DR BARBER: That’s a great question. And I might not be as sophisticated as I should be. On that. I think the kneejerk answer is that I get as much as I can safely get. I’m never really worried about hypotony. I can’t remember having a case of lowering the pressure too much. These are typically patients who have pressures above target, and they’re in the 20s, usually. So I will do as many as I can. So I’m trying to get 4 clock hours. Sometimes if I have a very cooperative patient and an excellent view, I can get a little bit more. So if I can, I will. Once I get up to the edge of my view on the gonio lens, I stop. Because I don’t want to be cutting where I can’t see. You can certainly do damage. You can disinsert an iris root or cause a cyclodialysis cleft or something there. So you don’t want to work where you can’t see. So I would say the answer to that is do as many clock hours as you can with good visualization. And usually that’s about 3 to 4 hours. Now, I will also say that there’s newer gonio lenses out there that give a wider view. There’s lots of single use gonio lenses that are being made. So that’s another area that each surgeon — that you can explore.
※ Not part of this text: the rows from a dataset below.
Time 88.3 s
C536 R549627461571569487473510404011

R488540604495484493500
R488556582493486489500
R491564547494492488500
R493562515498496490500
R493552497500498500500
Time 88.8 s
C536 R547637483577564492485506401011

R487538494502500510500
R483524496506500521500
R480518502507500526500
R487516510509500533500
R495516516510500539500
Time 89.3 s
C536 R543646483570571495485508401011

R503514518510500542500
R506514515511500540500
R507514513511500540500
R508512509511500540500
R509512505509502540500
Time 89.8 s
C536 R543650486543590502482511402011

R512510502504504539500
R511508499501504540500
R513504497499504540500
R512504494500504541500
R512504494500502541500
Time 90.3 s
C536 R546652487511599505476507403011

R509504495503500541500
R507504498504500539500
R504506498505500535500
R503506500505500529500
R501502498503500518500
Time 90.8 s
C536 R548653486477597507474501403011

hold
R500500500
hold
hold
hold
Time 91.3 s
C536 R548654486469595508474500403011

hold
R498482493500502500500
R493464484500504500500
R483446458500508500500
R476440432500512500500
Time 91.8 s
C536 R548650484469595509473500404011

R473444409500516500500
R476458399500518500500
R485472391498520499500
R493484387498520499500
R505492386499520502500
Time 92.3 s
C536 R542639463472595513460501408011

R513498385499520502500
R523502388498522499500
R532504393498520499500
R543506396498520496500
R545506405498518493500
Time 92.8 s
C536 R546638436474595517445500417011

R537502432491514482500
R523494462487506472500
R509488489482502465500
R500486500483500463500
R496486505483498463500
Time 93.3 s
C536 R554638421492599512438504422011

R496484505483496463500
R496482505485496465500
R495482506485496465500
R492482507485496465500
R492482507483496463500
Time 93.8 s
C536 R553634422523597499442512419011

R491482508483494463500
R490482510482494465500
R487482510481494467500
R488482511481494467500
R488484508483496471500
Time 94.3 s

Looking at the different gonio lenses, which might give you a broader or wider view.

DR CHERWEK: I think that gets into the next question, about the… How much is there a risk of both KDB goniotomy, such as iridodialysis and Descemet’s, and I think the risk increases, as you’ve said, where there is a blind pass or not good visualization. In your hands, have you had many complications, or what has led up to any complications you’ve had with the device?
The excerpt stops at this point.